Gone but Not Forgotten

I don’t know about you, but I get antsy when one of my loved ones is even 15 minutes late for anything. I start the line of texting and phone calls to check up on them, to make sure they either just got side-tracked, or lost, and not something more serious. I’m sure I’m not alone in that. And it’s always a relief to hear their voice on the other end of the phone explaining that they just took a right instead of a left, and that while late, are on their way. For families of POW/MIA service members, there is no phone number to reach them at, and no reassurance of their loved ones that they’re “on their way.”

Today is National POW/MIA recognition day. It’s estimated that since WWII over 83,000 service men and women have been labeled POW or MIA. That’s a lot of American families who will have the gut-wrenching experience of not knowing when, or if, their loved ones will ever pull up into the driveway ever again. It’s a fear I wouldn’t wish on my worst enemy, so on days like this, and honestly, every day, it doesn’t hurt to recognize these families and their struggles with things like awareness ribbons and lapel pins.

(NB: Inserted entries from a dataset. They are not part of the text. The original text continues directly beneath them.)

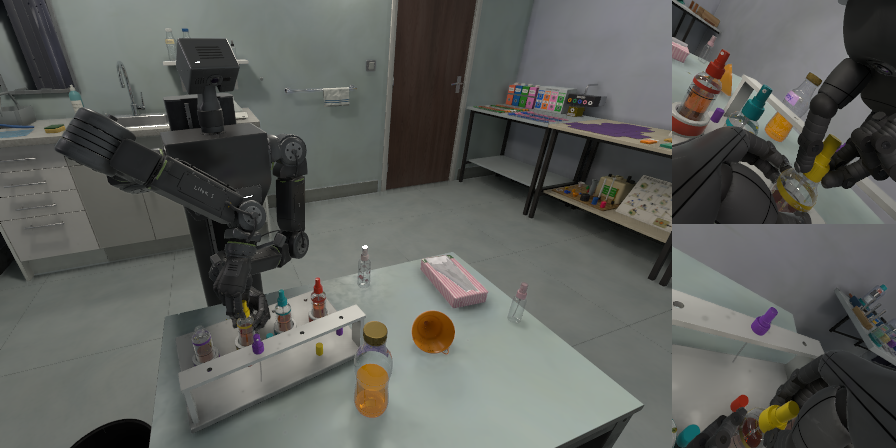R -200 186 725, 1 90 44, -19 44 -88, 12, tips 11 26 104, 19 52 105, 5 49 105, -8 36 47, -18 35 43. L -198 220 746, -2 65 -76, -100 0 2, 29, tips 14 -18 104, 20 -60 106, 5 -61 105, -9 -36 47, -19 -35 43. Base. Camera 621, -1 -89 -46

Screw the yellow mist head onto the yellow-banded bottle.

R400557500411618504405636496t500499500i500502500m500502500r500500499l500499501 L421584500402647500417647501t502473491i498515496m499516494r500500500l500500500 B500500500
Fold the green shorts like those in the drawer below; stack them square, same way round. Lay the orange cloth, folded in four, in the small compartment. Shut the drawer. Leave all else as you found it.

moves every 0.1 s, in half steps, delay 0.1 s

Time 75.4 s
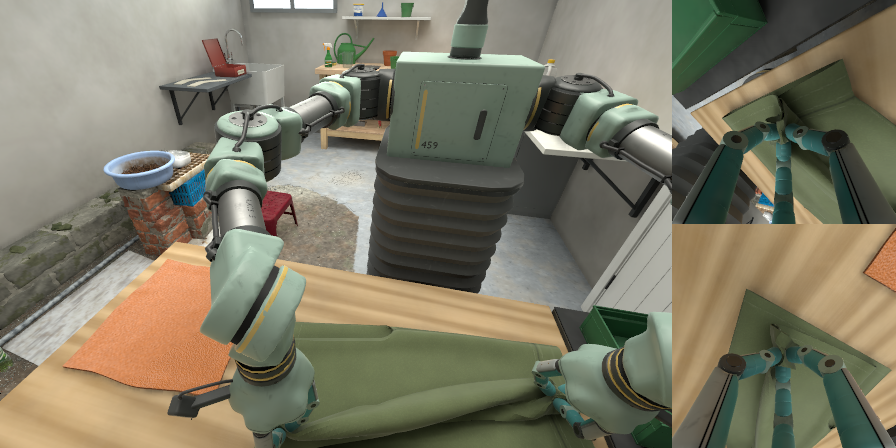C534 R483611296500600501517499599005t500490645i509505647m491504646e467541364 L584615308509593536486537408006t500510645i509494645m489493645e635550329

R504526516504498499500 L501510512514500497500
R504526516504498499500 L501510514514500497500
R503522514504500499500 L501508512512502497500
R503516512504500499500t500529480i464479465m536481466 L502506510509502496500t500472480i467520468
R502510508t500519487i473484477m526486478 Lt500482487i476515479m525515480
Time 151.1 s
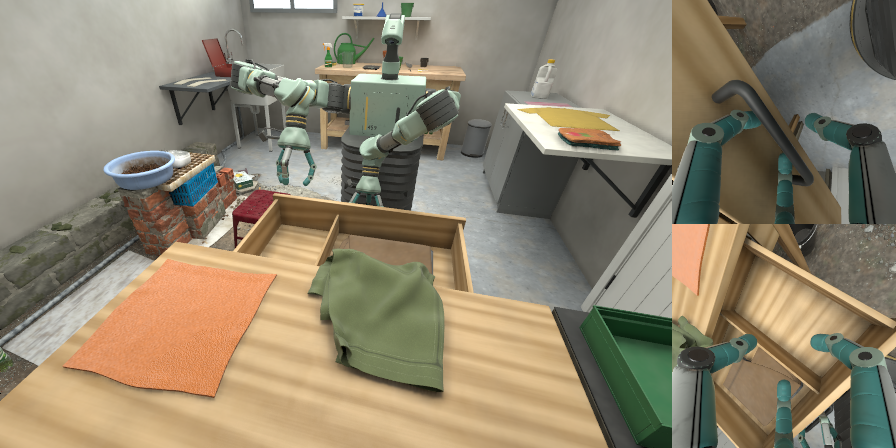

Thankfully there are organizations that work with families and the countries where their loved ones were stationed, to shed light on the unanswered questions and in some cases, bring them home. It isn’t always a happy ending, and sometimes the best outcome is a resting place, but occasionally these service men and women are returned alive and it is also for them that myself and others wear POW/MIA lapel pins. For the successes and not just the tragedies. For hope, and not just for consolation.

On a personal note, I just want to thank the families of these POW/MIA members. These soldiers and their families are paying the ultimate price for my freedom, and I can’t begin to convey my gratitude. You’re truly heroes.